U.S. Medical Insurance Costs¶
This project explores the US medical insurance dataset (available at https://www.kaggle.com/datasets/teertha/ushealthinsurancedataset). The goal is to clean, analyze, and uncover insights about factors that influence insurance charges. The analysis is structured in five steps: data loading, exploration, cleaning, analysis, and conclusions.
1. Data Loading¶
First, we import the necessary libraries and load the dataset into a Pandas DataFrame.
import pandas as pd
#importing and looking at the file format
insurance_data = pd.read_csv("insurance.csv")

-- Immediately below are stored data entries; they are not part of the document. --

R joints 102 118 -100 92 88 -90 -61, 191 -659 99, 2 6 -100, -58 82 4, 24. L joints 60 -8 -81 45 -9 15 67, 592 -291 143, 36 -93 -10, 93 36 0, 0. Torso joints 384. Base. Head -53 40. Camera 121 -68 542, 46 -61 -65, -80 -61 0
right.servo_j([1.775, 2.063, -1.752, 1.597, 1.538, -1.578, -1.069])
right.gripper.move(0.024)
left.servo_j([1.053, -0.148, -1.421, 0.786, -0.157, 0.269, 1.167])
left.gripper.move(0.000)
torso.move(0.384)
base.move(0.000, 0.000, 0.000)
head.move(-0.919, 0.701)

print(insurance_data.head())
age sex bmi children smoker region charges 0 19 female 27.900 0 yes southwest 16884.92400 1 18 male 33.770 1 no southeast 1725.55230 2 28 male 33.000 3 no southeast 4449.46200 3 33 male 22.705 0 no northwest 21984.47061 4 32 male 28.880 0 no northwest 3866.85520
2. Data Exploration¶
We start by exploring the first few rows of the dataset and checking basic info to understand the structure and types of data we are working with.
import pandas as pd
#importing and looking at the file format
insurance_data = pd.read_csv("insurance.csv")

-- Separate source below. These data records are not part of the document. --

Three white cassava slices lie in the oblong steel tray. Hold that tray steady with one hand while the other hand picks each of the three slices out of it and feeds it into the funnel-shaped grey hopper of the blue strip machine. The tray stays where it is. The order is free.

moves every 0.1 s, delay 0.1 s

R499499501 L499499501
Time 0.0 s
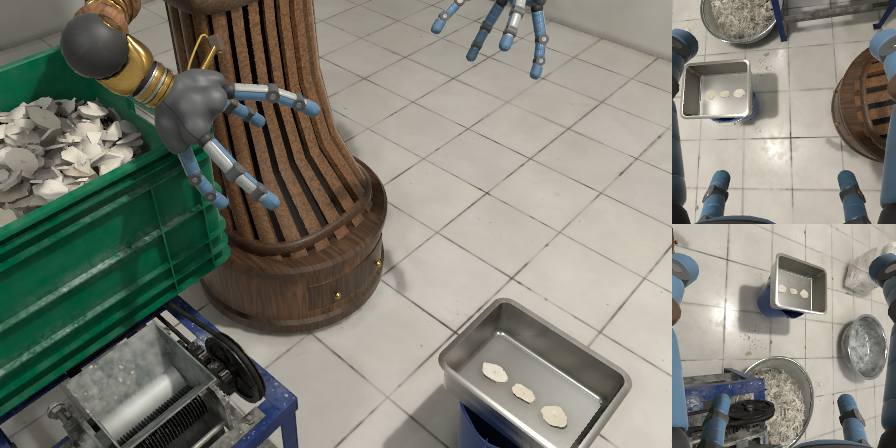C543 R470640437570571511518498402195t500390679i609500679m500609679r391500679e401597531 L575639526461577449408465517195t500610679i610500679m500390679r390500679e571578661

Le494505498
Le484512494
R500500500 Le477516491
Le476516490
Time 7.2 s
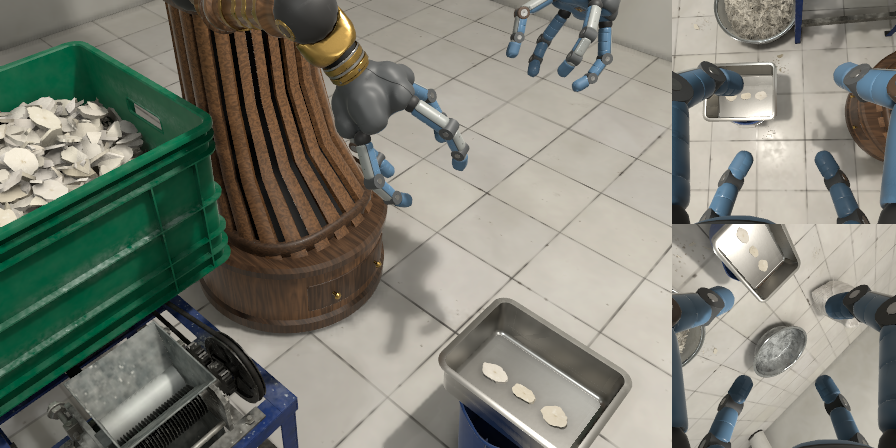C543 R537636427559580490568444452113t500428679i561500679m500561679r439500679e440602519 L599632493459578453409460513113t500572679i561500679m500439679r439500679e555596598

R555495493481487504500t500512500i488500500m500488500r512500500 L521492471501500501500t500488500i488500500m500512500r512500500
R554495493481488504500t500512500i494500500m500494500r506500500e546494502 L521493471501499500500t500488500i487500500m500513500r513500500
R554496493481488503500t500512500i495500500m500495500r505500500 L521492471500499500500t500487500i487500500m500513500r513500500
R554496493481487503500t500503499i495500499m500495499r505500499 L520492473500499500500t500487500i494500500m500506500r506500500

print(insurance_data.head())
age sex bmi children smoker region charges 0 19 female 27.900 0 yes southwest 16884.92400 1 18 male 33.770 1 no southeast 1725.55230 2 28 male 33.000 3 no southeast 4449.46200 3 33 male 22.705 0 no northwest 21984.47061 4 32 male 28.880 0 no northwest 3866.85520
3. Data Cleaning¶
We check for missing values and clean the dataset if needed. This ensures the data is ready for analysis.
# Verifying there are no empty/null values
insurance_data.isnull().sum()
age 0 sex 0 bmi 0 children 0 smoker 0 region 0 charges 0 dtype: int64
4. Data Analysis¶
We perform an analysis of the dataset, exploring relationships between variables such as age, BMI, smoking status, and insurance charges.
print(insurance_data.describe().round(2))
age bmi children charges count 1338.00 1338.00 1338.00 1338.00 mean 39.21 30.66 1.09 13270.42 std 14.05 6.10 1.21 12110.01 min 18.00 15.96 0.00 1121.87 25% 27.00 26.30 0.00 4740.29 50% 39.00 30.40 1.00 9382.03 75% 51.00 34.69 2.00 16639.91 max 64.00 53.13 5.00 63770.43
# Average charges by categorical variables
print(insurance_data.groupby("sex")["charges"].mean().round(2))
print(insurance_data.groupby("smoker")["charges"].mean().round(2))
print(insurance_data.groupby("region")["charges"].mean().round(2))
sex female 12569.58 male 13956.75 Name: charges, dtype: float64 smoker no 8434.27 yes 32050.23 Name: charges, dtype: float64 region northeast 13406.38 northwest 12417.58 southeast 14735.41 southwest 12346.94 Name: charges, dtype: float64
# BMI average by categorical variables
print(insurance_data.groupby("sex")["bmi"].mean().round(2))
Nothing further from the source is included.